GitHub - KempnerInstitute/KempnerForge: PyTorch-native framework for fault-tolerant distributed training of foundation models on AI clusters

PyTorch-native framework for fault-tolerant distributed training of foundation models on AI clusters.

AI / NeuroAI use cases

Scaling law experiments: train the same architecture from 125M to 70B by swapping a TOML config. FSDP, tensor, expert, and pipeline parallelism are automatic.
Mechanistic interpretability: activation extraction hooks at any layer with CPU offload; attention weight capture exposes raw QK^T matrices.
Sparse architecture research: switch between dense and MoE by setting num_experts (0 for dense, >0 for MoE). Softmax top-k or DeepSeek-V3 sigmoid routing, shared experts, configurable MoE frequency.
Optimizer and scheduler comparison: 4 optimizers (AdamW, Muon, Lion, Schedule-Free AdamW) × 6 LR schedulers, composable via config. Data annealing phases for curriculum learning.
Long-running jobs on shared clusters: SLURM preemption handling, async DCP checkpointing, auto-resume, NaN detection, GPU/NCCL health monitoring.
Representation analysis for NeuroAI: batch activation extraction via ActivationStore and extract_representations(), saved to .npz for downstream comparison against neural recordings.

Features

Architecture

Decoder-only Transformer: RoPE, GQA, SwiGLU, RMSNorm, torch.compile
Mixture-of-Experts: softmax top-k and DeepSeek-V3 sigmoid routers, shared experts, configurable frequency

Parallelism

FSDP2, Tensor, Expert, and Pipeline Parallelism
FP8 mixed precision (E4M3/E5M2 via torchao, FSDP2 float8 all-gather)

Training

Optimizers: AdamW, Muon, Lion, Schedule-Free AdamW
LR schedulers: cosine, linear, WSD, constant, REX, none
Losses: cross-entropy, chunked CE, z-loss regularizer
DCP async checkpointing with auto-resume
Stateful data pipeline, multi-dataset mixing, data annealing, HuggingFace integration (eager + streaming)
SLURM preemption, multi-node launch, TrainingHook extensibility
NaN / GPU / NCCL health monitoring, MFU tracking, WandB / TensorBoard backends

Interpretability

Activation hooks with CPU offload for probing, CKA, SVCCA
Attention weight capture via explicit QK^T path
Batch extraction over entire datasets

Architecture

%%{init: {'flowchart': {'nodeSpacing': 10, 'rankSpacing': 20, 'padding': 2, 'subGraphTitleMargin': {'top': 0, 'bottom': 2}}}}%%
flowchart TB
    %% Layer 1: configuration inputs
    TOML[TOML preset] --> JC[JobConfig<br/>typed dataclasses]
    CLI[CLI overrides] --> JC

    %% Layer 2: training loop
    JC --> TL[scripts/train.py<br/>training loop]

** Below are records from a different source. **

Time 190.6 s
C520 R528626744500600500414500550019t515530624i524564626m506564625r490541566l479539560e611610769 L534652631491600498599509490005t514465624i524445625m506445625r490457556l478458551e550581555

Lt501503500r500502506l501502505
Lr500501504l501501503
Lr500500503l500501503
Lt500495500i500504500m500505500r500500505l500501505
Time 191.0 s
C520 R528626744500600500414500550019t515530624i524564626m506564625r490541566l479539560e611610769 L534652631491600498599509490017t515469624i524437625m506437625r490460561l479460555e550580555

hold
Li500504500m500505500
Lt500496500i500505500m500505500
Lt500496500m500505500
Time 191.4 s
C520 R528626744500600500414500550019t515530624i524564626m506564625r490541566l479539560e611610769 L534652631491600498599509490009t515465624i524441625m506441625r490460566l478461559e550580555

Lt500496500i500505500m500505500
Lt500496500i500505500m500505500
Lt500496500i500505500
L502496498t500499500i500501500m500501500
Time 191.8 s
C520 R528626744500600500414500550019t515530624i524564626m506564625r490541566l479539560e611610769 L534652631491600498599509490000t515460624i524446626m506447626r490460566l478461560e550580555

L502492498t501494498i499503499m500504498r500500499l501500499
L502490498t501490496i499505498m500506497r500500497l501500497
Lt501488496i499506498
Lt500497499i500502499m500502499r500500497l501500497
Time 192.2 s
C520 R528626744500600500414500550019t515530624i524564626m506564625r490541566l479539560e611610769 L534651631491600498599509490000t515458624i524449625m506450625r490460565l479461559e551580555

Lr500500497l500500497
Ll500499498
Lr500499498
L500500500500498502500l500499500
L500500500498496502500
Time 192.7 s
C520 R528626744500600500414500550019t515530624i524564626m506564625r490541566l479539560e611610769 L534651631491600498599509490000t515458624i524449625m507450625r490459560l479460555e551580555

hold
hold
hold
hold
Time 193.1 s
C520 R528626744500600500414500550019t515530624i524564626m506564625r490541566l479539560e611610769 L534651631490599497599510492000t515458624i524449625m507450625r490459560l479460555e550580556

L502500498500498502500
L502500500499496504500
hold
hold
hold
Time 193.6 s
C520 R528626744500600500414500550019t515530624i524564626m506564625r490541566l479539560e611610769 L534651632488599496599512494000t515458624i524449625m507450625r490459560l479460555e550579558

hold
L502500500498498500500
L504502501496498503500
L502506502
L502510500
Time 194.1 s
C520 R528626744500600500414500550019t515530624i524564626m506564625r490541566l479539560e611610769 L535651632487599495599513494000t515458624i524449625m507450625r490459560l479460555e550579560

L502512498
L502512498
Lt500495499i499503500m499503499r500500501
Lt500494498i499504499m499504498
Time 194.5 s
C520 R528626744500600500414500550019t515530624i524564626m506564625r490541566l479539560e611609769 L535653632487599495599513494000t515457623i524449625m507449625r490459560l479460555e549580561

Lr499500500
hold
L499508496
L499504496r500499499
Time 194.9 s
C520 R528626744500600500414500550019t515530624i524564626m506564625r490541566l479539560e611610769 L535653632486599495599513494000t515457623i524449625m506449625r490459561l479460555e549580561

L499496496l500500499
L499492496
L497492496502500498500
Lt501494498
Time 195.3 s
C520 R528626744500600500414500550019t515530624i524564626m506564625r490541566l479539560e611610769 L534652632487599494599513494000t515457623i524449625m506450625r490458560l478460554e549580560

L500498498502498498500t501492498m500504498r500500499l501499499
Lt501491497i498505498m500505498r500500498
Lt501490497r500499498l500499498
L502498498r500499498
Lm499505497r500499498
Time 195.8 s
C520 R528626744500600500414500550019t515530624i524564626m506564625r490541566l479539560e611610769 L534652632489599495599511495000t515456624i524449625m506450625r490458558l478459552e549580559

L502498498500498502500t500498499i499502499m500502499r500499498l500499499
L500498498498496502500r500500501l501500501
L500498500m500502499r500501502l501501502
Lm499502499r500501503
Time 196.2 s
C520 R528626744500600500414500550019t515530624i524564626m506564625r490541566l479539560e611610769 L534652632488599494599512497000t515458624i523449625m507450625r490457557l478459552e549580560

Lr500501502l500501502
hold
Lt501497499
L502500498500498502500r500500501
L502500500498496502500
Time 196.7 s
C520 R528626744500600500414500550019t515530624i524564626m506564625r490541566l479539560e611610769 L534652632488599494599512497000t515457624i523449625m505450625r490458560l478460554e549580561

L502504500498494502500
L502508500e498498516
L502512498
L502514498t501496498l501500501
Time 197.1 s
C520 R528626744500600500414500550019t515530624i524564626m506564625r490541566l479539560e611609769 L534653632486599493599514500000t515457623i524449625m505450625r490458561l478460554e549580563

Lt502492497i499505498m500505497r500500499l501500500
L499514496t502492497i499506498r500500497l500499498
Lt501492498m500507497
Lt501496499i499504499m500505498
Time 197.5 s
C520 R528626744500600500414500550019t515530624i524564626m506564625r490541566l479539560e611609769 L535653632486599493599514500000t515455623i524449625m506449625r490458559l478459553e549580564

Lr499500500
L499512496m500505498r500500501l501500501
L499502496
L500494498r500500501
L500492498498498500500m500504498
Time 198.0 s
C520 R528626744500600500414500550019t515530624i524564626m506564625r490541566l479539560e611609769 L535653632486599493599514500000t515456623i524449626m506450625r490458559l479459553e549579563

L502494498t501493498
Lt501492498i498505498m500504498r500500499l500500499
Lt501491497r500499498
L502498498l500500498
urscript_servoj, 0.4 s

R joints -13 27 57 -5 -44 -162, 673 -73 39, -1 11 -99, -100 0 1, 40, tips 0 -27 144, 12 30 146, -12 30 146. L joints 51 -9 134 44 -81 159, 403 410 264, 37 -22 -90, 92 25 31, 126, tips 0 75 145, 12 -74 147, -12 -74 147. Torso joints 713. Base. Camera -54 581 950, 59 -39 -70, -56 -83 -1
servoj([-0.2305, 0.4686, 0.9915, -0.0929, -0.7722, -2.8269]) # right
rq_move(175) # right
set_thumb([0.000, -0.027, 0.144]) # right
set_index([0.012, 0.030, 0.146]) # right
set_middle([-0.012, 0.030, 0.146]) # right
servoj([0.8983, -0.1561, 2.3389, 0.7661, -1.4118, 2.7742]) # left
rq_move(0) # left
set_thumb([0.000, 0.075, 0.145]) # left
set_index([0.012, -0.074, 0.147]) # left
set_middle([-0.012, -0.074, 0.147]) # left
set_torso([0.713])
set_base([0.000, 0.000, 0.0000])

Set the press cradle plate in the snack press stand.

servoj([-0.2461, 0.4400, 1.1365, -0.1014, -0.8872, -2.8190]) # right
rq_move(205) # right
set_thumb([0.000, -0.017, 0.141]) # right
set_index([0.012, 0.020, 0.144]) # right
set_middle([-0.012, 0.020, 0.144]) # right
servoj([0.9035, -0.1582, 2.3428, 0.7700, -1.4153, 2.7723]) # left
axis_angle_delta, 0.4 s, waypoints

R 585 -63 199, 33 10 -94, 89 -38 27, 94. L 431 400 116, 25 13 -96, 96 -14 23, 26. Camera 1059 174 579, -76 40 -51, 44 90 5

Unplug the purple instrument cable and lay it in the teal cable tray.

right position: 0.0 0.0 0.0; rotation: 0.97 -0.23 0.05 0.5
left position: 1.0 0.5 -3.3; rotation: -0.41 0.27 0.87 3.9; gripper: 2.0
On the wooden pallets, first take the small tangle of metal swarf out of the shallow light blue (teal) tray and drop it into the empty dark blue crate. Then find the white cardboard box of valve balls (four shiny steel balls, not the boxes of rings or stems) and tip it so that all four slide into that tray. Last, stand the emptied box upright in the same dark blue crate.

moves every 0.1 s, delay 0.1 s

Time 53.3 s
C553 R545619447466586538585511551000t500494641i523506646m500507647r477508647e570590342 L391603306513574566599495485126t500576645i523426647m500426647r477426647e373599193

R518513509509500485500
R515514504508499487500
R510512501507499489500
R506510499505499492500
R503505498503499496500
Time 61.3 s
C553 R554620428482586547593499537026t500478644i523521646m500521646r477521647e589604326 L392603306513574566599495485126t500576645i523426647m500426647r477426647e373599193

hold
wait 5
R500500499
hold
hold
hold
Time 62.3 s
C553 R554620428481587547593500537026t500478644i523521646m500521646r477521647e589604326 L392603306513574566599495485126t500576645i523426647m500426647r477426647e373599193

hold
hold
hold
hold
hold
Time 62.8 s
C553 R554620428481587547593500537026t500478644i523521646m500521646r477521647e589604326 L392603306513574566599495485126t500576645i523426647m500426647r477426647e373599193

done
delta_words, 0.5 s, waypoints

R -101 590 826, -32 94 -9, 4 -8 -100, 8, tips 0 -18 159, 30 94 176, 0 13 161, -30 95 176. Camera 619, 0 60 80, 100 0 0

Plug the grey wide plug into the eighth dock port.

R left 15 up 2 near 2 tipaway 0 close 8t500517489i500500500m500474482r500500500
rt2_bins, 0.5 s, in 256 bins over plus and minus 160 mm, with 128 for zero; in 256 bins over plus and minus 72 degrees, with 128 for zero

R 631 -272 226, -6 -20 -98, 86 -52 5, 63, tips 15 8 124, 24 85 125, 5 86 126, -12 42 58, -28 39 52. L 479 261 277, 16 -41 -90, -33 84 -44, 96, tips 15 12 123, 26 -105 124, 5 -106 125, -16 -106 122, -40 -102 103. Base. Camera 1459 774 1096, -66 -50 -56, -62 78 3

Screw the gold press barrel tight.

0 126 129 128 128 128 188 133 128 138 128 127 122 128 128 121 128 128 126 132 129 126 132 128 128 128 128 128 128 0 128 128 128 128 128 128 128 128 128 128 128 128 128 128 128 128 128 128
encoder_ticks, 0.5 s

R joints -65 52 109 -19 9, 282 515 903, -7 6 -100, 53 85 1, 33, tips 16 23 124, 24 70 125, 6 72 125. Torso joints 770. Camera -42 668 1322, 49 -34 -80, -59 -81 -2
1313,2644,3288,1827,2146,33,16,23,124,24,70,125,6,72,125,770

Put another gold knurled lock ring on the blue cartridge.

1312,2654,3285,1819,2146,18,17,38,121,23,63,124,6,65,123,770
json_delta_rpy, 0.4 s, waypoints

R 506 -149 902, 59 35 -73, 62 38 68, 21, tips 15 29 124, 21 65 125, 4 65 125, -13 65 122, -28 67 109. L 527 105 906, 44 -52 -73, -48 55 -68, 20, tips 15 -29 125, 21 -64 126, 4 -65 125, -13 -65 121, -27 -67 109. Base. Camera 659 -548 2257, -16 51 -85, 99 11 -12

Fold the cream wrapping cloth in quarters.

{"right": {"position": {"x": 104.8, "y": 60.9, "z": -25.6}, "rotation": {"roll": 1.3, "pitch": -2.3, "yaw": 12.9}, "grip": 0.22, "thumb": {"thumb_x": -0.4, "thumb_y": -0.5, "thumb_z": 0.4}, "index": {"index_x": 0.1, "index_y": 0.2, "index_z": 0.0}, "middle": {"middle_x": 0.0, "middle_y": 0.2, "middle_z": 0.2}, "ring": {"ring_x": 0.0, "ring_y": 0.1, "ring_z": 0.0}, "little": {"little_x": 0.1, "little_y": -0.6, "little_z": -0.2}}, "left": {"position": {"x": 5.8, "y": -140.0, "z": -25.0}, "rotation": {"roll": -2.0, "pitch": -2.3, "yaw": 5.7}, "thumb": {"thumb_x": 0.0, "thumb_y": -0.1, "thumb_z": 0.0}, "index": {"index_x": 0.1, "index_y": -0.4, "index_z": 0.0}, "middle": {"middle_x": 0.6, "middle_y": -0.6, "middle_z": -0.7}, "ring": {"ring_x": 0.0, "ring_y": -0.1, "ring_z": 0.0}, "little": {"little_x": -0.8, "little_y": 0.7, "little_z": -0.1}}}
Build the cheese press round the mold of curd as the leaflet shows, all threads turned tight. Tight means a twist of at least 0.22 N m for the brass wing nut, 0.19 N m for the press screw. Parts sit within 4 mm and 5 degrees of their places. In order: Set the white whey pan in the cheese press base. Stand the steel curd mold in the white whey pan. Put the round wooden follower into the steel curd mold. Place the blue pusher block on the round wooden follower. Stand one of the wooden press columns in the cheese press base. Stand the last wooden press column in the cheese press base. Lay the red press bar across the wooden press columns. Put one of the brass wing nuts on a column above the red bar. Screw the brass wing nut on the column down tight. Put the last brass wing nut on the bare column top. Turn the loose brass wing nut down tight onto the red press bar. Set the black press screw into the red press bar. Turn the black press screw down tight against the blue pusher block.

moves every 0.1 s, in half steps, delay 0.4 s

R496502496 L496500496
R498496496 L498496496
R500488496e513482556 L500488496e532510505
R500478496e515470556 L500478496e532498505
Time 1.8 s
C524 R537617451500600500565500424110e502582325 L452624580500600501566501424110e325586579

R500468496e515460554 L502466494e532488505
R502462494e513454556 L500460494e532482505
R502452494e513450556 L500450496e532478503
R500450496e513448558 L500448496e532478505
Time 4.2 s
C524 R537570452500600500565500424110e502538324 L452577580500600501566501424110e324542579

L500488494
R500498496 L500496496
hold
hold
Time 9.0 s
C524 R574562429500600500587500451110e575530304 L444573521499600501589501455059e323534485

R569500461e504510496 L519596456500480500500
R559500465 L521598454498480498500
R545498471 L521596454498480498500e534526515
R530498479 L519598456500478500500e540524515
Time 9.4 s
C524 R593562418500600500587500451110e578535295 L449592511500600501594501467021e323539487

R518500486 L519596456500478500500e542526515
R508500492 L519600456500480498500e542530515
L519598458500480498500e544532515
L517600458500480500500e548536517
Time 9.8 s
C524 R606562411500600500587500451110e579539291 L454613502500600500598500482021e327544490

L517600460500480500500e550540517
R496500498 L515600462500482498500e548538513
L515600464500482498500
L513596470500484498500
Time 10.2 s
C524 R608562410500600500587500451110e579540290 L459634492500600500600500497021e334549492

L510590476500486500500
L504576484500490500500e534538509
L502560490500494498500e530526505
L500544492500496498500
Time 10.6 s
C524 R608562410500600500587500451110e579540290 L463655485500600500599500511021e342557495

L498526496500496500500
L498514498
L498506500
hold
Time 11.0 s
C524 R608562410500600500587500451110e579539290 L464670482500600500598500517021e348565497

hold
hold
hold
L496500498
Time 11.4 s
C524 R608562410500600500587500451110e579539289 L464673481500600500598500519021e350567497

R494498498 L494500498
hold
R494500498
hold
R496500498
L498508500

    %% Layer 3: subsystems (each a compact vertical stack)
    TL --> Model
    TL --> Parallelism
    TL --> Data
    TL --> Resilience
    TL --> Outputs

    subgraph Model
        direction TB
        M1[Token Embedding]
        M2[Transformer Blocks<br/>RoPE · GQA · SwiGLU/MoE]
        M3[Output Head]
        M1 --> M2 --> M3
    end

    subgraph Parallelism ["Parallelism (strict order)"]
        direction TB
        P1[1 · TP] --> P2[2 · EP] --> P3[3 · FP8] --> P4[4 · AC] --> P5[5 · FSDP2]
    end

    subgraph Data ["Data"]
        direction TB
        D1[MemoryMapped<br/>or HuggingFace] --> D2[MixtureSampler] --> D3[StatefulDataLoader]
    end

    subgraph Resilience
        direction TB
        R1[SIGTERM handler]
        R2[NaN detector]
        R3[NCCL health]
    end

    subgraph Outputs
        direction TB
        O1[DCP checkpoints]
        O2[MetricsTracker<br/>WandB · TB]
        O3[torch.profiler]
    end

Parallelism application order is enforced. Wrong order causes silent correctness bugs. See docs/architecture/parallelism-order.md for the rationale.

Measured performance

Llama-3 architecture on NVIDIA H200 (141 GB), bf16 + full activation checkpointing, fused AdamW, cosine LR. Peak MFU per GPU count:

GPUs	Nodes	Model	Best Config	MFU	tok/s
1	1	7B	single GPU	57.8%	10,471
4	1	7B	FSDP=4	53.8%	38,983
8	2	13B	FSDP=8	44.4%	35,405
16	4	13B	TP=4 + FSDP=4	33.7%	53,814
32	8	13B	TP=4 + FSDP=8	32.7%	104,309
32	8	70B	TP=4 + FSDP=8	25.4%	17,657

Full 14-configuration sweep: benchmarks/mfu_scaling/mfu_scaling.md. MoE expert parallelism results: benchmarks/moe_expert_parallel/.

Quick start

Prerequisites: Python ≥ 3.12, PyTorch ≥ 2.4 (CUDA), uv.

# Install
uv sync

# Single-GPU debug run
uv run python scripts/train.py configs/train/debug.toml

# Multi-GPU (4 GPUs, FSDP)
uv run torchrun --nproc_per_node=4 scripts/train.py configs/train/7b.toml

# SLURM (single node)
sbatch scripts/slurm/singlenode.sh configs/train/7b.toml

Agent-ready

This repo ships a plugin with a small set of scoped skills that let an AI coding assistant drive first-run setup, smoke tests, SLURM launches, and common extension tasks (adding optimizers, MoE routers, new configs). Every skill gates on a shared preflight (scripts/check_env.py) so agents bail out with actionable errors instead of producing silent garbage.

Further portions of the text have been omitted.